NAME

Test::Stream::Event - Base class for events

DEPRECATED

This distribution is deprecated in favor of Test2, Test2::Suite, and Test2::Workflow.

See Test::Stream::Manual::ToTest2 for a conversion guide.

DESCRIPTION

Base class for all event objects that get passed through Test::Stream.

SYNOPSIS

package Test::Stream::Event::MyEvent;
use strict;
use warnings;

# This will make our class an event subclass (required)
use base 'Test::Stream::Event';

# Add some accessors
use Test::Stream::HashBase accessors => [qw/foo bar baz/];

# Chance to initialize some defaults
sub init {
    my $self = shift;
    # no other args in @_

    $self->SUPER::init();

    $self->set_foo('xxx') unless defined $self->foo;

    # Events are arrayrefs, all accessors have a constant defined with
    # their index.
    $self->[BAR] ||= "";

    ...
}

1;

METHODS

$dbg = $e->debug

Get a snapshot of the debug info as it was when this event was generated

$bool = $e->causes_fail

Returns true if this event should result in a test failure. In general this should be false.

$call = $e->created

Get the caller() details from when the event was generated. This is usually inside a tools package. This is typically used for debugging.

$num = $e->nested

If this event is nested inside of other events, this should be the depth of nesting. (This is mainly for subtests)

$e->update_state($state)

This callback is used by Test::Stream::Hub to give your event a chance to update the state.

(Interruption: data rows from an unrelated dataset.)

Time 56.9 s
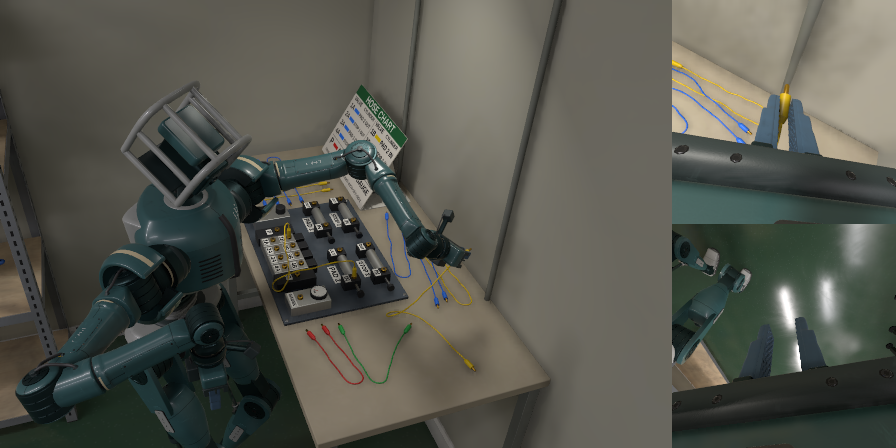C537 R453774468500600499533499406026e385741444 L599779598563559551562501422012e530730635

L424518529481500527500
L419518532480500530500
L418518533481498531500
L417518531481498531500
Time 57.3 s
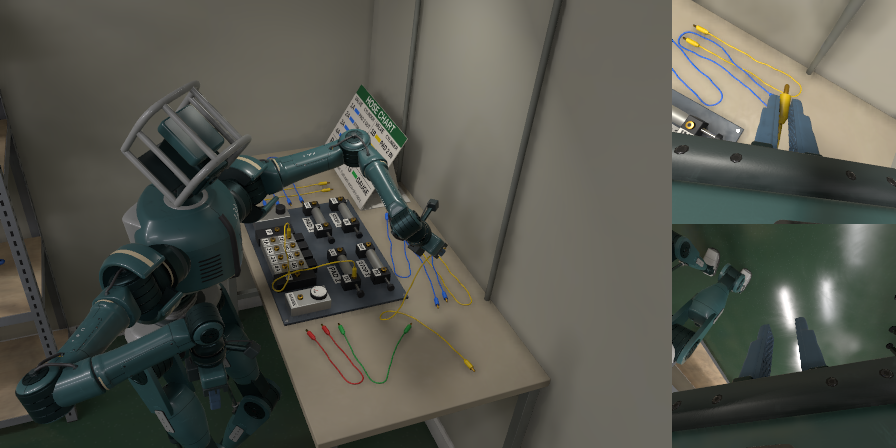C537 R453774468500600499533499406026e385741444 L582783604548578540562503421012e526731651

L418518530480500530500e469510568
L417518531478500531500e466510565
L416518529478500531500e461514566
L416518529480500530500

This is called BEFORE your event is passed to the formatter.

$bool = $e->global

Set this to true if your event is global, that is ALL threads and processes should see it no matter when or where it is generated. This is not a common thing to want, it is used by bail-out and skip_all to end testing.

$code = $e->terminate

This is called AFTER your event has been passed to the formatter. This should normally return undef, only change this if your event should cause the test to exit immedietly.

If you want this event to cause the test to exit you should return the exit code here. Exit code of 0 means exit success, any other integer means exit with failure.

This is used by Test::Stream::Event::Plan to exit 0 when the plan is 'skip_all'. This is also used by Test::Stream::Event:Bail to force the test to exit with a failure.

This is called after the event has been sent to the formatter in order to ensure the event is seen and understood.

@output = $e->to_tap($num)

This is where you get the chance to produce TAP output. The input argument $num will either be the most recent test number, or undefined. The output should be a list of arrayrefs, each arrayref should have exactly 2 values: $HID, $TEXT. The HID tells the formatter which output handle to use (see the constants provided by Test::Stream::Formatter::TAP), $TEXT should be the text that is output to the specified handle.

Example:

package Test::Stream::Event::MyEvent;
use base 'Test::Stream::Event';
use Test::Stream::Formatter::TAP qw/OUT_STD OUT_TODO OUT_ERR/;

sub to_tap {
    my $self = shift;
    my ($num) = @_;

    # Using test numbers
    if (defined $num) {
        return (
            [OUT_STD, "# Got MyEvent!"],
            [OUT_ERR, "# The last test was $num"],
        );
    }

    # Not using test numbers.
    return (
        [OUT_STD, "# Got MyEvent!"],
    );
}

SOURCE

The source code repository for Test::Stream can be found at http://github.com/Test-More/Test-Stream/.

MAINTAINERS

Chad Granum <exodist@cpan.org>

AUTHORS

Chad Granum <exodist@cpan.org>

COPYRIGHT

Copyright 2015 Chad Granum <exodist7@gmail.com>.

This program is free software; you can redistribute it and/or modify it under the same terms as Perl itself.